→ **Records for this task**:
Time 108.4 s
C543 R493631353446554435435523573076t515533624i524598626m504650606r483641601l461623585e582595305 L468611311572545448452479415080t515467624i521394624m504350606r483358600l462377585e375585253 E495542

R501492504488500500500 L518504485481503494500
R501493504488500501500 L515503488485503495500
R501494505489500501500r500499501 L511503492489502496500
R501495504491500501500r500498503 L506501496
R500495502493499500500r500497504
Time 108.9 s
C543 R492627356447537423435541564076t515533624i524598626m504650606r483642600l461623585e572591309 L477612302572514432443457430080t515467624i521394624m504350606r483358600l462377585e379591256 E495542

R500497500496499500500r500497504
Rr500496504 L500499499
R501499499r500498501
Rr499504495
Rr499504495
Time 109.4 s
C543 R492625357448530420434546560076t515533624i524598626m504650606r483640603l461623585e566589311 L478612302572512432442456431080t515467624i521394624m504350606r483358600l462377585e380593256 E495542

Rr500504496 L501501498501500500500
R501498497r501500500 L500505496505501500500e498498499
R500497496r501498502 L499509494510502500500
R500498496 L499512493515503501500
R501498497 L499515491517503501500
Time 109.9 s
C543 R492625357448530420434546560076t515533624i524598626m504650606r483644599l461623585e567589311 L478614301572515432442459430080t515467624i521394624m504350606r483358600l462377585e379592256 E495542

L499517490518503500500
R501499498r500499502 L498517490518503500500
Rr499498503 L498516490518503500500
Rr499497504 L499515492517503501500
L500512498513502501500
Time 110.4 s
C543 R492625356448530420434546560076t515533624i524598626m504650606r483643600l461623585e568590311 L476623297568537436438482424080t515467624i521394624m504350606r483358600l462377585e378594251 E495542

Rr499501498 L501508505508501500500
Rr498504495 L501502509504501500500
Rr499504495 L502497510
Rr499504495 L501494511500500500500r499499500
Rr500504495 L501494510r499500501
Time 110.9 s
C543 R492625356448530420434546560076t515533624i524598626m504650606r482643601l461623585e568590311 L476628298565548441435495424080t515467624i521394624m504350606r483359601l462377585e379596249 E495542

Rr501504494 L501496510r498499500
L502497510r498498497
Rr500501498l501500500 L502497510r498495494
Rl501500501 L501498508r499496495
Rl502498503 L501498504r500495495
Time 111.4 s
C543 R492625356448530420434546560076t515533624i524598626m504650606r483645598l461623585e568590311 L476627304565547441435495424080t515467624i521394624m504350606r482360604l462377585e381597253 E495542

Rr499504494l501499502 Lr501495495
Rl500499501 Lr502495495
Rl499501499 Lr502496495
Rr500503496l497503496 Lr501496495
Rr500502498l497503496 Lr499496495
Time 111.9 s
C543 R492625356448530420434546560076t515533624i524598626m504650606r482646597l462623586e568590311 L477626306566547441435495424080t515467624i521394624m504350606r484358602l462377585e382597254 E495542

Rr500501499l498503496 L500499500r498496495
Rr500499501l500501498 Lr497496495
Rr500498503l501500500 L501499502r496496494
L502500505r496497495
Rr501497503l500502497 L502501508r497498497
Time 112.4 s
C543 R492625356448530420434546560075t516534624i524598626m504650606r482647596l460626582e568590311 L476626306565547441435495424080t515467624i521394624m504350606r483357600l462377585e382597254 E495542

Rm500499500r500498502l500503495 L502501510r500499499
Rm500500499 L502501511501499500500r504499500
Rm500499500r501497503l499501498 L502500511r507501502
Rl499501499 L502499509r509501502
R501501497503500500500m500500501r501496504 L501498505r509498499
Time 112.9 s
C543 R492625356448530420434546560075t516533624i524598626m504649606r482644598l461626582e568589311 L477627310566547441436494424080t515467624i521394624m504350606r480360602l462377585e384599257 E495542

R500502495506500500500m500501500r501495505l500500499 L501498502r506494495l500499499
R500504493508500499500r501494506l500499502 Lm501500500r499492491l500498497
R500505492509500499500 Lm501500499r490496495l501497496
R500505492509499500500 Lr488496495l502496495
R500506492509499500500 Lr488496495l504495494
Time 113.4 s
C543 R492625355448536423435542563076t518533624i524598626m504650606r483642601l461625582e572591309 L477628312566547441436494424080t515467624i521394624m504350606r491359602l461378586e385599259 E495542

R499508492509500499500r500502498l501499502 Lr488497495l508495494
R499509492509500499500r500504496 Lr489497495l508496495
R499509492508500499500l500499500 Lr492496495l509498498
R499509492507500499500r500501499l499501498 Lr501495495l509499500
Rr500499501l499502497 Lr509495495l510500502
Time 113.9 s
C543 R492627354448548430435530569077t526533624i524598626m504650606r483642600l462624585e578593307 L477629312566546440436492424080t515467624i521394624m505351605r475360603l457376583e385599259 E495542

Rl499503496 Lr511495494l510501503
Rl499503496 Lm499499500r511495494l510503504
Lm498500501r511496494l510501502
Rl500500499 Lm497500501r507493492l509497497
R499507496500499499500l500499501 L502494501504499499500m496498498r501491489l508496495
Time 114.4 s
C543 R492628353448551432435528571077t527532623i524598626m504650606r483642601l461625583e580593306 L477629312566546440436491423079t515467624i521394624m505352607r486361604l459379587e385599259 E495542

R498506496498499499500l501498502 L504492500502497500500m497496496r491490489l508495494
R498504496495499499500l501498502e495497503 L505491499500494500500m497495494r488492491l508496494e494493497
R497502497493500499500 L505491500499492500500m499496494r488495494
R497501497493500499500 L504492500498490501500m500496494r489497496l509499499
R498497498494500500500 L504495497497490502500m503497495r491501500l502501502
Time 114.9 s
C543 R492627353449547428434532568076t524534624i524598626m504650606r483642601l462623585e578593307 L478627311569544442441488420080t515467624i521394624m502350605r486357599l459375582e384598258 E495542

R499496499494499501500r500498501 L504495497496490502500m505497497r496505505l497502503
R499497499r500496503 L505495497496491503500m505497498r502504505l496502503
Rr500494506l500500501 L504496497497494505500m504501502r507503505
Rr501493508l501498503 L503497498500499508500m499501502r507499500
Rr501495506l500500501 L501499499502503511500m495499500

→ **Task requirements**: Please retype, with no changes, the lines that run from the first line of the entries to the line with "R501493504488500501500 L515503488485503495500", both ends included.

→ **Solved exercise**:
Time 108.4 s
C543 R493631353446554435435523573076t515533624i524598626m504650606r483641601l461623585e582595305 L468611311572545448452479415080t515467624i521394624m504350606r483358600l462377585e375585253 E495542

R501492504488500500500 L518504485481503494500
R501493504488500501500 L515503488485503495500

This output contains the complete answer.